This tweet by President Trump naturally ruffled the feathers of liberal pundits, but it points to a particular perversion of our federal system that should be troubling to all of us: a highly politicized and virtually omnipotent judiciary.

The founders expected the judiciary to be the “least dangerous” branch of government; the neutral arbiter of legal questions according to the written laws adopted pursuant to the political process. But today, that would be a poor description of what the court actually does.

Thanks to the idea that we live under an “organic Constitution” whose meaning changes with the times, many federal judges today are not so much neutral arbiters as they are linguistic contortionists, twisting the black-and-white words of our Constitution to accommodate shape-shifting societal values.

In the hands of judges allowed to operate according to this philosophy, the Constitution cannot effectively define or limit government power. As long as we permit judges to reinvent the meaning of the words and phrases that frame our government, the political persuasion of those judges will not only be relevant, but key.

Do they think the Affordable Care Act is a good idea? Then they will just announce that Congress’ taxation power allows it to penalize individuals for not purchasing a qualifying policy. Voila – a precedent declaring Congress to have a power that neither a single Founding Father nor intellectually honest modern-day reader would have ever perceived from constitutional text.

The late Justice Antonin Scalia once lamented, “The Court must be living in another world. Day by day, case by case, it is busy designing a Constitution for a country I do not recognize.” A Court with the power to do this is guaranteed to be a politicized Court, and the government of which it is a part will be one whose boundaries are constantly moving.

If we all agree that this is problematic – if we prefer the rule of law to the rule of judges – then we should unite to restore a judiciary that decides cases on the basis of what is actually written in the law.

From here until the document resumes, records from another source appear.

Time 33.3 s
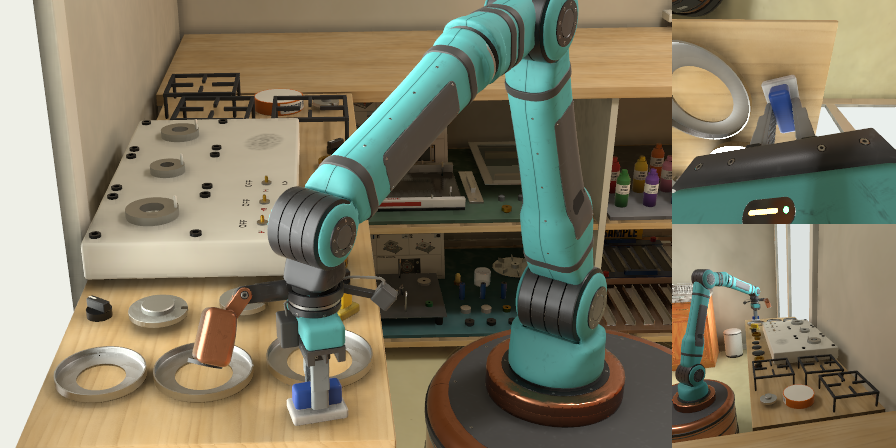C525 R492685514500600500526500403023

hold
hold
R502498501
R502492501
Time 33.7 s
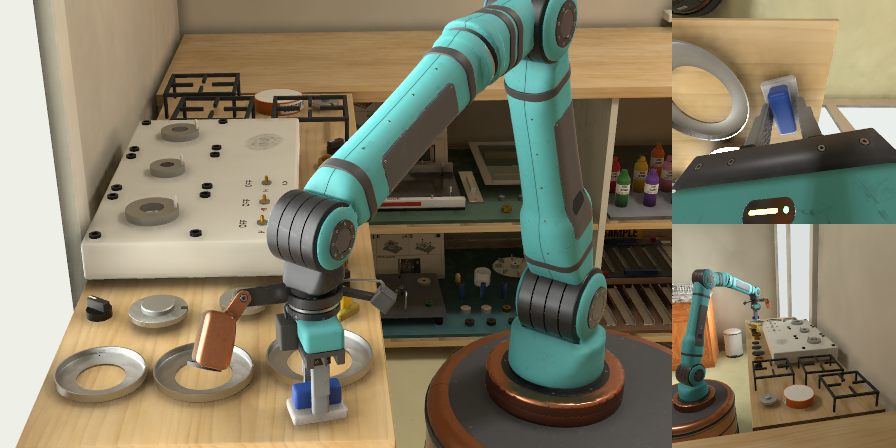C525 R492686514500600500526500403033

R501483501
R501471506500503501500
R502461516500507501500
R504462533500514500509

Where the law is silent, the question is left to the political process.

But how do we get back to this?

The long-term solution is constitutional amendment. Through an amendment, we should instruct the court to strictly construe the enumerated powers of the federal government according to the meaning of the words when written, and that while the people’s liberties should be interpreted broadly, new “rights” may only be codified by legislatures or added pursuant to Article V’s constitutional amendment process; they may not be created by the courts.

The effect of this kind of permanent rule of constitutional interpretation would be not only to restrict the courts to doing what courts were meant to do, but also to put the rest of the federal government back inside its constitutional fences. It would require federal courts to strike down the myriad actions and policies of federal agencies, institutions and officials that are not directly tied to an enumerated federal power as those powers were originally understood.

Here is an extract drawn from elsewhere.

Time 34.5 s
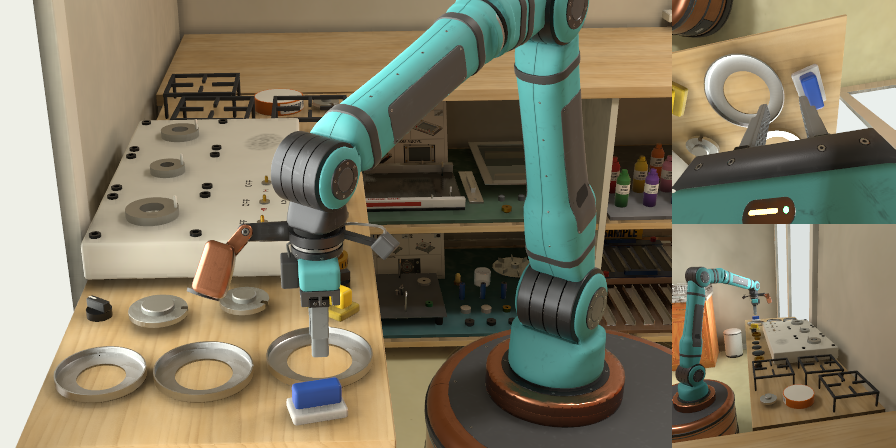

This, in turn, would restore a robust federal system in which state and local governments – which are much more responsive to the people – determine the vast majority of the laws and policies that govern us.

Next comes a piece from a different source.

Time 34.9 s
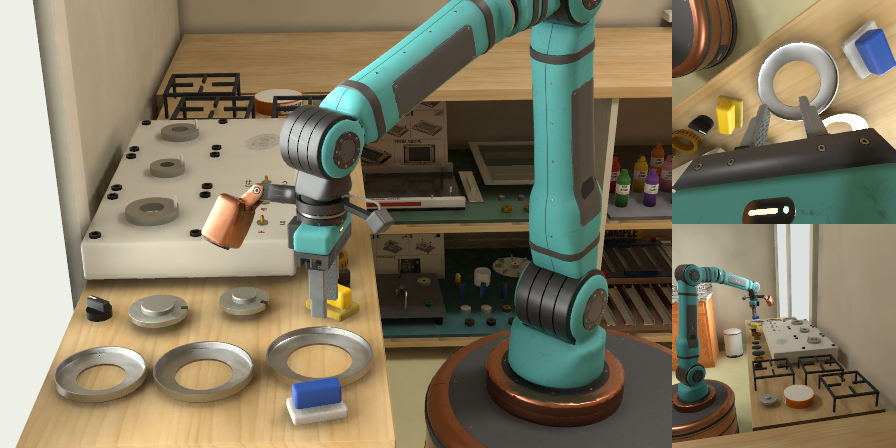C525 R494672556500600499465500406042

Despite what some may suggest, interpreting the Constitution strictly according to its original meaning doesn’t relegate us to life with an outdated Constitution. When changes are truly needed, they simply must be made and approved by “we, the people,” according to the process we all agreed upon (in Article V) rather than made by judicial fiat.

This is what it looks like to live under the rule of law.

We have long complained about illegitimate “judicial activism” and the ways it has undermined our self-governance. It is time for the states to use the tool the Constitution provides in Article V to curtail judicial tyranny once and for all.

How a federal judge – and especially a Supreme Court justice – will interpret the supreme law of our land is too significant to be merely a litmus test used by partisan politicians in the appointment process. It should be a black-and-white mandate to the judiciary contained in the Constitution itself.